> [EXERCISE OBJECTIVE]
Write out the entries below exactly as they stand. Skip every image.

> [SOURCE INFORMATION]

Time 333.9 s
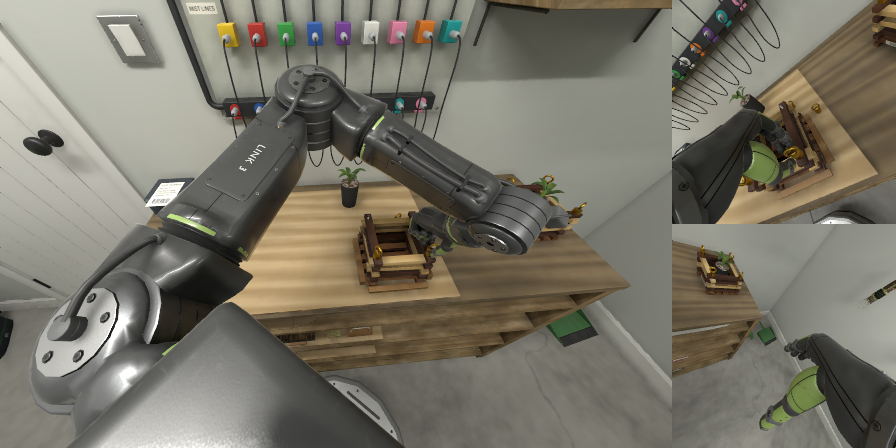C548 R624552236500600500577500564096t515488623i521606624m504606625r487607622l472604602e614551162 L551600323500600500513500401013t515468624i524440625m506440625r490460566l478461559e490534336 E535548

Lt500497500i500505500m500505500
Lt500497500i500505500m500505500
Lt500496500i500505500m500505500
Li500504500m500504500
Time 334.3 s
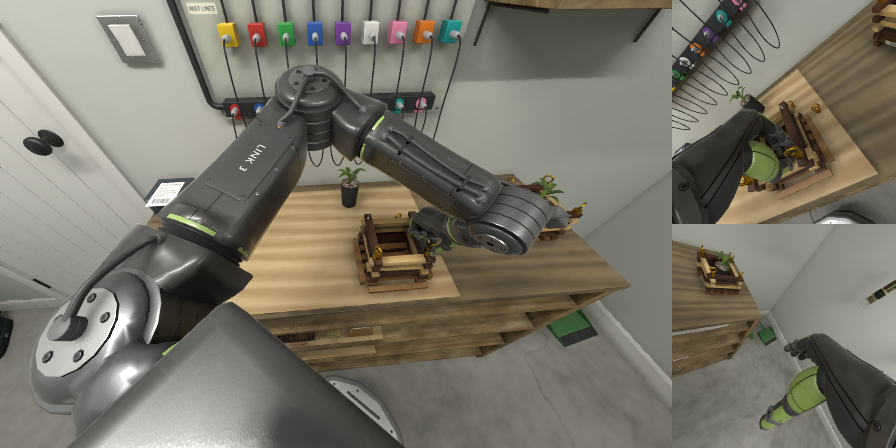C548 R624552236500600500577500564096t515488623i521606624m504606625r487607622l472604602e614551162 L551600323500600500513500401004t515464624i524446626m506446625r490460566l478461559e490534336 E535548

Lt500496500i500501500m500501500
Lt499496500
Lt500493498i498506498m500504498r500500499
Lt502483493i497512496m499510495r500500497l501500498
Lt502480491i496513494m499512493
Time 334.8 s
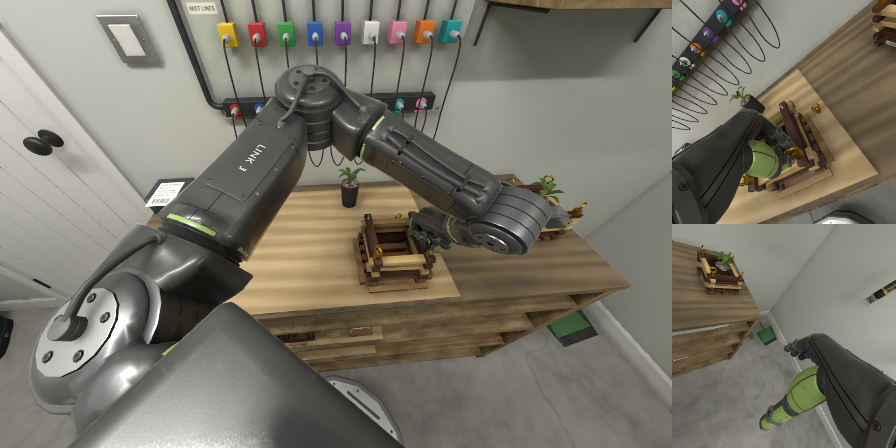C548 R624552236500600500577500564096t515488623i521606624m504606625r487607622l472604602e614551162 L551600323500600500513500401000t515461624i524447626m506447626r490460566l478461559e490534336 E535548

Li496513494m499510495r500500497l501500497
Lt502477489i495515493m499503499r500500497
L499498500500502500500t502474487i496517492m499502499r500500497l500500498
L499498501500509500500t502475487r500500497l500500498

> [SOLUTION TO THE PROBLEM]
Time 333.9 s
C548 R624552236500600500577500564096t515488623i521606624m504606625r487607622l472604602e614551162 L551600323500600500513500401013t515468624i524440625m506440625r490460566l478461559e490534336 E535548

Lt500497500i500505500m500505500
Lt500497500i500505500m500505500
Lt500496500i500505500m500505500
Li500504500m500504500
Time 334.3 s
C548 R624552236500600500577500564096t515488623i521606624m504606625r487607622l472604602e614551162 L551600323500600500513500401004t515464624i524446626m506446625r490460566l478461559e490534336 E535548

Lt500496500i500501500m500501500
Lt499496500
Lt500493498i498506498m500504498r500500499
Lt502483493i497512496m499510495r500500497l501500498
Lt502480491i496513494m499512493
Time 334.8 s
C548 R624552236500600500577500564096t515488623i521606624m504606625r487607622l472604602e614551162 L551600323500600500513500401000t515461624i524447626m506447626r490460566l478461559e490534336 E535548

Li496513494m499510495r500500497l501500497
Lt502477489i495515493m499503499r500500497
L499498500500502500500t502474487i496517492m499502499r500500497l500500498
L499498501500509500500t502475487r500500497l500500498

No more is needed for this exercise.